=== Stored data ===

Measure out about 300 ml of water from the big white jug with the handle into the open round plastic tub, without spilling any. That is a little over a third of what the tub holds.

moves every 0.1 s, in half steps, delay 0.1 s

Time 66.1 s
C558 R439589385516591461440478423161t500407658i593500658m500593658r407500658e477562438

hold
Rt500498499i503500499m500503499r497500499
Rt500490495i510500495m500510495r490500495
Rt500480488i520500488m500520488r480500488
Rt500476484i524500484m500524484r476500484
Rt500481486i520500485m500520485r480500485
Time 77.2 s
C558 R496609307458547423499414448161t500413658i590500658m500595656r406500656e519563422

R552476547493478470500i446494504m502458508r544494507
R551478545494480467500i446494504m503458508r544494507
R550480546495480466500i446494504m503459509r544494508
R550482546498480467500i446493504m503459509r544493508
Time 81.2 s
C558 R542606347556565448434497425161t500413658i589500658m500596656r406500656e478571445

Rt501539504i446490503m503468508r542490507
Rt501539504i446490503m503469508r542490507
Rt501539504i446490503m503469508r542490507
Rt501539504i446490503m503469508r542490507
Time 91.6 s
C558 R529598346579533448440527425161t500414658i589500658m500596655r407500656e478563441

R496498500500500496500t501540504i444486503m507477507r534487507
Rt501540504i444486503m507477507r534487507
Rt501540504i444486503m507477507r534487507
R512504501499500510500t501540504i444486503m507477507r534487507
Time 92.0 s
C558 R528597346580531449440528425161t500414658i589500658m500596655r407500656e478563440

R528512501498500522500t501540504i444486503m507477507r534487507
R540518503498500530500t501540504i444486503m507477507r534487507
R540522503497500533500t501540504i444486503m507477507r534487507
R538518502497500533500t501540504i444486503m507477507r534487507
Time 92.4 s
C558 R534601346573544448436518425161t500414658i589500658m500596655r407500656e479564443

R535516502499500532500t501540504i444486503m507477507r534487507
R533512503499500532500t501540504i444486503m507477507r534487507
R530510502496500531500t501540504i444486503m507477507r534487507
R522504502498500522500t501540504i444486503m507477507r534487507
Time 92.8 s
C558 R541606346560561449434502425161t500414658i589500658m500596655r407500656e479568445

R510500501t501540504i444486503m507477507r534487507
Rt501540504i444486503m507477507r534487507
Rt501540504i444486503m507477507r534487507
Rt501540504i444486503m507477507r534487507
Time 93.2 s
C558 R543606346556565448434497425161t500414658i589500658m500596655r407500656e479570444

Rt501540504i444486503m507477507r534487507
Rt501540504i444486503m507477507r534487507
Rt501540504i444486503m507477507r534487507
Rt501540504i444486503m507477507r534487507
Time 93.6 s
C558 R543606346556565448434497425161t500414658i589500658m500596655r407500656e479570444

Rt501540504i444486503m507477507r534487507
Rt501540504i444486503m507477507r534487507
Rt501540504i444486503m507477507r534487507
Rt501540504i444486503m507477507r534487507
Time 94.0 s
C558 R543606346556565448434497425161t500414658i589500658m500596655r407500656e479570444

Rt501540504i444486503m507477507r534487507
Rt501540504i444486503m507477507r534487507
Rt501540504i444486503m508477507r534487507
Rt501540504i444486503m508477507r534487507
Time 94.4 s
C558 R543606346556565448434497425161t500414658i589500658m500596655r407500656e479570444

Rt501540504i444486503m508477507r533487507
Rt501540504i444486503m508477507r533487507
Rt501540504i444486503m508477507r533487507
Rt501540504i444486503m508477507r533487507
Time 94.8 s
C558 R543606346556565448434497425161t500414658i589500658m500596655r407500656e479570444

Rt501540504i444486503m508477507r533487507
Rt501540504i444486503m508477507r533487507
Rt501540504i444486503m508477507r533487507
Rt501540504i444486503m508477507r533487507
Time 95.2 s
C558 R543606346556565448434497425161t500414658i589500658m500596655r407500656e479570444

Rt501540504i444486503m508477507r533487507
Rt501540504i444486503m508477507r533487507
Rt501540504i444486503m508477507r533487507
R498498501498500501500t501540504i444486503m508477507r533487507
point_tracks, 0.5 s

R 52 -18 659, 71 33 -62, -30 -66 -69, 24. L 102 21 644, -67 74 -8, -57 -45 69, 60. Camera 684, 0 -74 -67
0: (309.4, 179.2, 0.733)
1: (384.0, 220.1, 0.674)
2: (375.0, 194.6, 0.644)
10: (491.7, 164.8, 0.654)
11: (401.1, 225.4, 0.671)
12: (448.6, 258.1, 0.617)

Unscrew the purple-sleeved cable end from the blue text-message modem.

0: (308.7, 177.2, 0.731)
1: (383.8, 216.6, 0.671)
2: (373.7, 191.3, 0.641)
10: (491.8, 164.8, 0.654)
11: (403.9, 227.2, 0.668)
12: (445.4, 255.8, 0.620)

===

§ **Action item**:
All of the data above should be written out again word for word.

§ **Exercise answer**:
Measure out about 300 ml of water from the big white jug with the handle into the open round plastic tub, without spilling any. That is a little over a third of what the tub holds.

moves every 0.1 s, in half steps, delay 0.1 s

Time 66.1 s
C558 R439589385516591461440478423161t500407658i593500658m500593658r407500658e477562438

hold
Rt500498499i503500499m500503499r497500499
Rt500490495i510500495m500510495r490500495
Rt500480488i520500488m500520488r480500488
Rt500476484i524500484m500524484r476500484
Rt500481486i520500485m500520485r480500485
Time 77.2 s
C558 R496609307458547423499414448161t500413658i590500658m500595656r406500656e519563422

R552476547493478470500i446494504m502458508r544494507
R551478545494480467500i446494504m503458508r544494507
R550480546495480466500i446494504m503459509r544494508
R550482546498480467500i446493504m503459509r544493508
Time 81.2 s
C558 R542606347556565448434497425161t500413658i589500658m500596656r406500656e478571445

Rt501539504i446490503m503468508r542490507
Rt501539504i446490503m503469508r542490507
Rt501539504i446490503m503469508r542490507
Rt501539504i446490503m503469508r542490507
Time 91.6 s
C558 R529598346579533448440527425161t500414658i589500658m500596655r407500656e478563441

R496498500500500496500t501540504i444486503m507477507r534487507
Rt501540504i444486503m507477507r534487507
Rt501540504i444486503m507477507r534487507
R512504501499500510500t501540504i444486503m507477507r534487507
Time 92.0 s
C558 R528597346580531449440528425161t500414658i589500658m500596655r407500656e478563440

R528512501498500522500t501540504i444486503m507477507r534487507
R540518503498500530500t501540504i444486503m507477507r534487507
R540522503497500533500t501540504i444486503m507477507r534487507
R538518502497500533500t501540504i444486503m507477507r534487507
Time 92.4 s
C558 R534601346573544448436518425161t500414658i589500658m500596655r407500656e479564443

R535516502499500532500t501540504i444486503m507477507r534487507
R533512503499500532500t501540504i444486503m507477507r534487507
R530510502496500531500t501540504i444486503m507477507r534487507
R522504502498500522500t501540504i444486503m507477507r534487507
Time 92.8 s
C558 R541606346560561449434502425161t500414658i589500658m500596655r407500656e479568445

R510500501t501540504i444486503m507477507r534487507
Rt501540504i444486503m507477507r534487507
Rt501540504i444486503m507477507r534487507
Rt501540504i444486503m507477507r534487507
Time 93.2 s
C558 R543606346556565448434497425161t500414658i589500658m500596655r407500656e479570444

Rt501540504i444486503m507477507r534487507
Rt501540504i444486503m507477507r534487507
Rt501540504i444486503m507477507r534487507
Rt501540504i444486503m507477507r534487507
Time 93.6 s
C558 R543606346556565448434497425161t500414658i589500658m500596655r407500656e479570444

Rt501540504i444486503m507477507r534487507
Rt501540504i444486503m507477507r534487507
Rt501540504i444486503m507477507r534487507
Rt501540504i444486503m507477507r534487507
Time 94.0 s
C558 R543606346556565448434497425161t500414658i589500658m500596655r407500656e479570444

Rt501540504i444486503m507477507r534487507
Rt501540504i444486503m507477507r534487507
Rt501540504i444486503m508477507r534487507
Rt501540504i444486503m508477507r534487507
Time 94.4 s
C558 R543606346556565448434497425161t500414658i589500658m500596655r407500656e479570444

Rt501540504i444486503m508477507r533487507
Rt501540504i444486503m508477507r533487507
Rt501540504i444486503m508477507r533487507
Rt501540504i444486503m508477507r533487507
Time 94.8 s
C558 R543606346556565448434497425161t500414658i589500658m500596655r407500656e479570444

Rt501540504i444486503m508477507r533487507
Rt501540504i444486503m508477507r533487507
Rt501540504i444486503m508477507r533487507
Rt501540504i444486503m508477507r533487507
Time 95.2 s
C558 R543606346556565448434497425161t500414658i589500658m500596655r407500656e479570444

Rt501540504i444486503m508477507r533487507
Rt501540504i444486503m508477507r533487507
Rt501540504i444486503m508477507r533487507
R498498501498500501500t501540504i444486503m508477507r533487507
point_tracks, 0.5 s

R 52 -18 659, 71 33 -62, -30 -66 -69, 24. L 102 21 644, -67 74 -8, -57 -45 69, 60. Camera 684, 0 -74 -67
0: (309.4, 179.2, 0.733)
1: (384.0, 220.1, 0.674)
2: (375.0, 194.6, 0.644)
10: (491.7, 164.8, 0.654)
11: (401.1, 225.4, 0.671)
12: (448.6, 258.1, 0.617)

Unscrew the purple-sleeved cable end from the blue text-message modem.

0: (308.7, 177.2, 0.731)
1: (383.8, 216.6, 0.671)
2: (373.7, 191.3, 0.641)
10: (491.8, 164.8, 0.654)
11: (403.9, 227.2, 0.668)
12: (445.4, 255.8, 0.620)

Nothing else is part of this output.